I recently prepared for an interview with the Canadian Broadcasting Corporation concerning the tragedy in Newtown, Connecticut. I thought it would be worth my while to compare murder rates between the two countries, but also between adjoining divisions of those two countries. There was a time when Canadian murder rates were low enough compared to the U.S. for American gun-control advocates to argue in favor of Canadian style gun control for our country. This is no longer the case.
It is certainly true that for Canada as a whole, murder rates are still considerably lower than for the United States as a whole. For 2011, Canada had 1.73 homicides per 100,000 people; the United States had 4.8 murders and non-negligent homicides per 100,000 people.
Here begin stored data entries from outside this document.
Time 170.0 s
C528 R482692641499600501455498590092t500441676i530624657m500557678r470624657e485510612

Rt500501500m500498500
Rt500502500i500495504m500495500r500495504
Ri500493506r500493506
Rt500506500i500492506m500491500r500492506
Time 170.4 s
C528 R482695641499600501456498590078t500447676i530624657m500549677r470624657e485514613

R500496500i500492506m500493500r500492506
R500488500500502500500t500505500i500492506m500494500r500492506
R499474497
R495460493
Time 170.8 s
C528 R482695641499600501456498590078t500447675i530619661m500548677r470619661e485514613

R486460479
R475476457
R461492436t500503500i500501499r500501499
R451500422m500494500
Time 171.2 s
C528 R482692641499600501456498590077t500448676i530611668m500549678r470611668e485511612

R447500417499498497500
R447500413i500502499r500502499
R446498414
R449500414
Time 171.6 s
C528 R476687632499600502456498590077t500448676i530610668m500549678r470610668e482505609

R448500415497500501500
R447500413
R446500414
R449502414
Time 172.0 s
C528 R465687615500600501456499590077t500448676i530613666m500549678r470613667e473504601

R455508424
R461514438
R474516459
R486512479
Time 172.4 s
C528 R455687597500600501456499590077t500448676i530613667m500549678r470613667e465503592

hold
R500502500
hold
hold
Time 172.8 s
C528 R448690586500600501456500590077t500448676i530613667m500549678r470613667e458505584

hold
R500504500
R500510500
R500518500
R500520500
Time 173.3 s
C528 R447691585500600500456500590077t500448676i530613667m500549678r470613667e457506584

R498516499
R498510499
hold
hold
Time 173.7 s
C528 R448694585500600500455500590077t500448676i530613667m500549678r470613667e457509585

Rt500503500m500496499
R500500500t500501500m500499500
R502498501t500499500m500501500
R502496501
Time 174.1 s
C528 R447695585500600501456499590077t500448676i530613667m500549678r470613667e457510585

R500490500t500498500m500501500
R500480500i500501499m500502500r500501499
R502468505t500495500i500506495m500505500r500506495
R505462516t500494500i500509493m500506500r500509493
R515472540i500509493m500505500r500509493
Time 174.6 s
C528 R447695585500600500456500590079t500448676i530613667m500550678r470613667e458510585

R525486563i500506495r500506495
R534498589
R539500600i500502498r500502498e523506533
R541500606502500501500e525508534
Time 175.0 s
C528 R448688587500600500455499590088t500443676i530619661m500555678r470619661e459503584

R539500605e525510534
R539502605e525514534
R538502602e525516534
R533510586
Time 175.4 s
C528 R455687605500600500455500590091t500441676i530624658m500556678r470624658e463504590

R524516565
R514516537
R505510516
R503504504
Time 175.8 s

What I find fascinating, however, is to look at murder rates for Canadian provinces and compare them to their immediate American state neighbors. When you do that, you discover some very curious differences that show gun availability must be either a very minor factor in determining murder rates, or if it is a major factor, it is overwhelmed by factors that are vastly more important.
For example, I live in Idaho. In 2011, our murder rate was 2.3 per 100,000 people. We have almost no gun-control laws here. You need a permit to carry concealed in cities, but nearly anyone who may legally own a firearm and is over 21 can get that permit. We are subject to the federal background check on firearms, but otherwise there are no restrictions. Do you want a machine gun? And yes, I mean a real machine gun, not a semiautomatic AR-15. There is the federal paperwork required, but the state imposes no licensing of its own. I have friends with completely legal full-automatic Thompson submachine guns.
Surely with such lax gun-control laws, our murder rate must be much higher than our Canadian counterparts’ rate. But this is not the case: I was surprised to find that not only Nunavut (21.01) and the Northwest Territories (6.87) in Canada had much higher murder rates than Idaho, but even Nova Scotia (2.33), Manitoba (4.24), Saskatchewan (3.59), and Alberta (2.88) had higher murder rates. (Okay, Nova Scotia is just a teensy-weensy bit higher than Idaho for 2011.)
What about Minnesota? It had 1.4 murders per 100,000 in 2011, lower than not only all those prairie provinces, but even lower than Canada as a whole. Montana had 2.8 murders per 100,000, still better than for Canadian provinces and one Canadian territory. When you get to North Dakota, another one of these American states with far less gun control than Canada, the murder rate is 3.5 per 100,000, still lower than Manitoba, Saskatchewan, the Northwest Territories, and Nunavut. And let me emphasize that Minnesota, Montana, and North Dakota, like Idaho, are all shall-issue concealed-weapon permit states: nearly any adult without a felony conviction or a domestic violence misdemeanor conviction can obtain a concealed weapon permit with little or no effort.
At this point, you’re going to point out that there are many American states that have very high murder rates, especially in the South, and on the coasts. This is certainly true, but irrelevant to the question of whether gun-control laws reduce murder rates. If gun availability or a lack of restrictive gun-control laws was sufficient to explain any substantial part of murder rates, then these low restriction states should have higher murder rates than their Canadian neighbors, and yet if anything, the situation is the reverse: the Canadian provinces often have higher murder rate than their low gun-control American counterparts.
There are very real social problems that contribute to differences in murder rates. If gun availability is one of those contributors, it must be a very unimportant part of that contribution. Perhaps those focused on gun control as a method of saving lives might be better off concentrating on the social problems that really matter.